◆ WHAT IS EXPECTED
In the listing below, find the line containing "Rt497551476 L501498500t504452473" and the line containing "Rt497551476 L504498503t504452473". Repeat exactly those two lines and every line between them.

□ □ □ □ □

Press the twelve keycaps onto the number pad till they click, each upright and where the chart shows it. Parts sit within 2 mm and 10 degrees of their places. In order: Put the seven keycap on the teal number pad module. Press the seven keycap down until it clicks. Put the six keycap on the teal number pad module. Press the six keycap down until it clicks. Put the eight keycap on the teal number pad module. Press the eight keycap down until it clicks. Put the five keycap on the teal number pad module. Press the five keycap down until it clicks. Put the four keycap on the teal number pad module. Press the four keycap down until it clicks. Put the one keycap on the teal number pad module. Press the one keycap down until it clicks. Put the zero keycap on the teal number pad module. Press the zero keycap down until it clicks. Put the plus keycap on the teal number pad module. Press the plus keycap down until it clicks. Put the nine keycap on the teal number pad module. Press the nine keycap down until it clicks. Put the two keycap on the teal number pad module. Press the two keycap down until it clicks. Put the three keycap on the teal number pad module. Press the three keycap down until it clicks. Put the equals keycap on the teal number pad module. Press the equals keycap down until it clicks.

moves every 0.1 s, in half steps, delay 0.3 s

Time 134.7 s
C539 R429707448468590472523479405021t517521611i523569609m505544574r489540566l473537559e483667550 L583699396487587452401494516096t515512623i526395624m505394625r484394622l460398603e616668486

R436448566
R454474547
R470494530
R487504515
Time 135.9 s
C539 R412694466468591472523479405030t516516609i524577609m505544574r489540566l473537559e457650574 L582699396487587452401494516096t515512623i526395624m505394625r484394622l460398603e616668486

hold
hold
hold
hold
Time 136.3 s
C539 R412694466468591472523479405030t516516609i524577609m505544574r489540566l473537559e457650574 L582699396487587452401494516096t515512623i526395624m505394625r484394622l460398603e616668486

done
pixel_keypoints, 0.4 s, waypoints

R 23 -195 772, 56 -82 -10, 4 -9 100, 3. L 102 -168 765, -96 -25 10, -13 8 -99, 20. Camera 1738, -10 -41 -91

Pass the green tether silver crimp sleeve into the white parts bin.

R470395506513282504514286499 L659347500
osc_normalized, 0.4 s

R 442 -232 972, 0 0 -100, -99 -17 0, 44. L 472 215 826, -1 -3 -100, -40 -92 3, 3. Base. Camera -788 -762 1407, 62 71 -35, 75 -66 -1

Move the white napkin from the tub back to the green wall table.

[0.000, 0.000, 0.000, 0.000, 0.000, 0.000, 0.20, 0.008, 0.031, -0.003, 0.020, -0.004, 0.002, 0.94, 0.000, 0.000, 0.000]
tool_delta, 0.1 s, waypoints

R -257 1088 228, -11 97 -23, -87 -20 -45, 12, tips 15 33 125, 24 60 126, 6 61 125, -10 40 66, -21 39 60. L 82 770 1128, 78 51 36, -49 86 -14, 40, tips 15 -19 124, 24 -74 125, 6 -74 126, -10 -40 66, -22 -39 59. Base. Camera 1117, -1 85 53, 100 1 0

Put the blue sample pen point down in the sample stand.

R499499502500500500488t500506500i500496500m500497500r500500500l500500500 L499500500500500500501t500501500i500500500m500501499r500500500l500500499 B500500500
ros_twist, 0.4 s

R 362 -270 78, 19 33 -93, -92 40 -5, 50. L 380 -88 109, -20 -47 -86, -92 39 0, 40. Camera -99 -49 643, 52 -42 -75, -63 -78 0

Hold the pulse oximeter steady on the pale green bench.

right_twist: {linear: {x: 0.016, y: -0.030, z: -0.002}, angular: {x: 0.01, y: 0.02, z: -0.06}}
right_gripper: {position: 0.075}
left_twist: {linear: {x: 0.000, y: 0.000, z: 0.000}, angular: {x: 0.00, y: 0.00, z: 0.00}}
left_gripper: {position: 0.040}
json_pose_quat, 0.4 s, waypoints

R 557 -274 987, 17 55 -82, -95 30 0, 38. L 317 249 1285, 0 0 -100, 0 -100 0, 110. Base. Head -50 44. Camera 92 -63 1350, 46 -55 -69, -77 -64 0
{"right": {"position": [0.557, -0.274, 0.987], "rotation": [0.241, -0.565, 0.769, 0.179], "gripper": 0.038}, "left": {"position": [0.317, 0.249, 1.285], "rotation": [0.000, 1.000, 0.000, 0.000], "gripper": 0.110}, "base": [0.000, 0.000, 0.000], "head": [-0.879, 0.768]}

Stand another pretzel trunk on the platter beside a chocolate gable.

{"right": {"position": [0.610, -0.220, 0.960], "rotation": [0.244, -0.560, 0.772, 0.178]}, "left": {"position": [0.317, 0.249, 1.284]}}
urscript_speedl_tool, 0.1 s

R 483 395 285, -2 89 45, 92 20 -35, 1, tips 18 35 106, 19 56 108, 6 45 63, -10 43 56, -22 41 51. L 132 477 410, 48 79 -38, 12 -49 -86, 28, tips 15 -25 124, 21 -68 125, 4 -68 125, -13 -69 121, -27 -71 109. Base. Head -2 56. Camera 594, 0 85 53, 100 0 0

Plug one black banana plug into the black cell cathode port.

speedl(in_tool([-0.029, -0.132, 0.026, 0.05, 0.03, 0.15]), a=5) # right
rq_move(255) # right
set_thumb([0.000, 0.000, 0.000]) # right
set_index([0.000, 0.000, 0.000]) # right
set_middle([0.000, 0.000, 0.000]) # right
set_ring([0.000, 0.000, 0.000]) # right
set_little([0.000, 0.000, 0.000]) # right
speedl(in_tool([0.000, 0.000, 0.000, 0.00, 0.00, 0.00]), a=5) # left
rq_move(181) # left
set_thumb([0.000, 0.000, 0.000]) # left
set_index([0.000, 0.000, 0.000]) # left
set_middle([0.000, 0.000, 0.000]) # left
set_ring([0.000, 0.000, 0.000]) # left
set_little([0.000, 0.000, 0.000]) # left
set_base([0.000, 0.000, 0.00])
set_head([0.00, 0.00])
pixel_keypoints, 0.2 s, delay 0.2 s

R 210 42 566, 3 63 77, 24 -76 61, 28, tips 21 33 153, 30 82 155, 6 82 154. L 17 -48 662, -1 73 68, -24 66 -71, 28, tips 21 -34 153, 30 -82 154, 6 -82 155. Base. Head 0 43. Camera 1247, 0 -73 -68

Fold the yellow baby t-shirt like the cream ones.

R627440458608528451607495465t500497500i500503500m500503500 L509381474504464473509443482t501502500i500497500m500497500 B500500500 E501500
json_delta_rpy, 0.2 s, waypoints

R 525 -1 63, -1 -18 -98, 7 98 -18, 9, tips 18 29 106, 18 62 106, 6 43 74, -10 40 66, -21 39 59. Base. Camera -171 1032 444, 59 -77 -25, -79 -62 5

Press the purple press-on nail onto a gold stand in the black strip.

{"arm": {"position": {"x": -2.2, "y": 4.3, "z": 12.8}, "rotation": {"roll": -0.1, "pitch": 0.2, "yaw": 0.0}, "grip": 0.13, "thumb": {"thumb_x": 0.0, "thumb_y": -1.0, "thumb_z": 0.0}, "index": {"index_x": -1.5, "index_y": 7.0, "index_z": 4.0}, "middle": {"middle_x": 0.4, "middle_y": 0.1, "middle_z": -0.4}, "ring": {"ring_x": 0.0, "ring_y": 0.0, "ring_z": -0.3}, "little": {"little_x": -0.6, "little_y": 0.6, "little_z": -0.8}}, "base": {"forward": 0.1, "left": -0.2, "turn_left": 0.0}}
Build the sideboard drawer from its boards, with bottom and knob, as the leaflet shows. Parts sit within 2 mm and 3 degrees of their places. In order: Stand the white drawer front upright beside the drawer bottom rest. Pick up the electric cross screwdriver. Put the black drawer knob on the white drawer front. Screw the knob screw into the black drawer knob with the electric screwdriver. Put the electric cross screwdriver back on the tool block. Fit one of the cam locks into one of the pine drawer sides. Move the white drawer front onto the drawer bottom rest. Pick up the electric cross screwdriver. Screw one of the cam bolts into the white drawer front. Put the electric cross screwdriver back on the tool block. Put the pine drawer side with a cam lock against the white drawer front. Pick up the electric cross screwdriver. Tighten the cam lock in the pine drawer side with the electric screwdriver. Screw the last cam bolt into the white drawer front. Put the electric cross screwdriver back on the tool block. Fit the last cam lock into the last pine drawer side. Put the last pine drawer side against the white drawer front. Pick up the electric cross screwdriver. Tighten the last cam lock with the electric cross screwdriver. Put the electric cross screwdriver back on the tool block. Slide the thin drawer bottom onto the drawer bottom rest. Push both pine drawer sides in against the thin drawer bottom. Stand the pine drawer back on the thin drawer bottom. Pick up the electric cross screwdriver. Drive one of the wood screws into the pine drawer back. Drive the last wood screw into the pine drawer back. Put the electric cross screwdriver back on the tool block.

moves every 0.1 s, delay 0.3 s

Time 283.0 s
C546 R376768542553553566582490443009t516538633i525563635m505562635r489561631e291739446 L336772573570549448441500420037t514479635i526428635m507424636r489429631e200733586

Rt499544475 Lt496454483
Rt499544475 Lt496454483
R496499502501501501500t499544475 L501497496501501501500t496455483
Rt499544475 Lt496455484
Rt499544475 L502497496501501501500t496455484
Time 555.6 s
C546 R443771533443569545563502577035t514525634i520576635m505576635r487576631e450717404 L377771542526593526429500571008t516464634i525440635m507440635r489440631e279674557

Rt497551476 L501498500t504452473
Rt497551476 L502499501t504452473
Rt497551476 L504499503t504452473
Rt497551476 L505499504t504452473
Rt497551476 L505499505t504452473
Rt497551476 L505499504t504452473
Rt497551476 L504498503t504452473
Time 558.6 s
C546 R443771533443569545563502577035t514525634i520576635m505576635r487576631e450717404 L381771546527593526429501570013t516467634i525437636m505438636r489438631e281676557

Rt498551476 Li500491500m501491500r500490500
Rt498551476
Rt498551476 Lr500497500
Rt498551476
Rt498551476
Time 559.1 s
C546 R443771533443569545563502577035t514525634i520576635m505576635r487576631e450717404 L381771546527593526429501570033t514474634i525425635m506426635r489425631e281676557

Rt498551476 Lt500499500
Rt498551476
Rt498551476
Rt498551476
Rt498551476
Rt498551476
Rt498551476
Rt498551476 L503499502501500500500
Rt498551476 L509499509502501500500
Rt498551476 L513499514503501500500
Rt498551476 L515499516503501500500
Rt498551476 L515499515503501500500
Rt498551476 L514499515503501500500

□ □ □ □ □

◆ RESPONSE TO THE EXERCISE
Rt497551476 L501498500t504452473
Rt497551476 L502499501t504452473
Rt497551476 L504499503t504452473
Rt497551476 L505499504t504452473
Rt497551476 L505499505t504452473
Rt497551476 L505499504t504452473
Rt497551476 L504498503t504452473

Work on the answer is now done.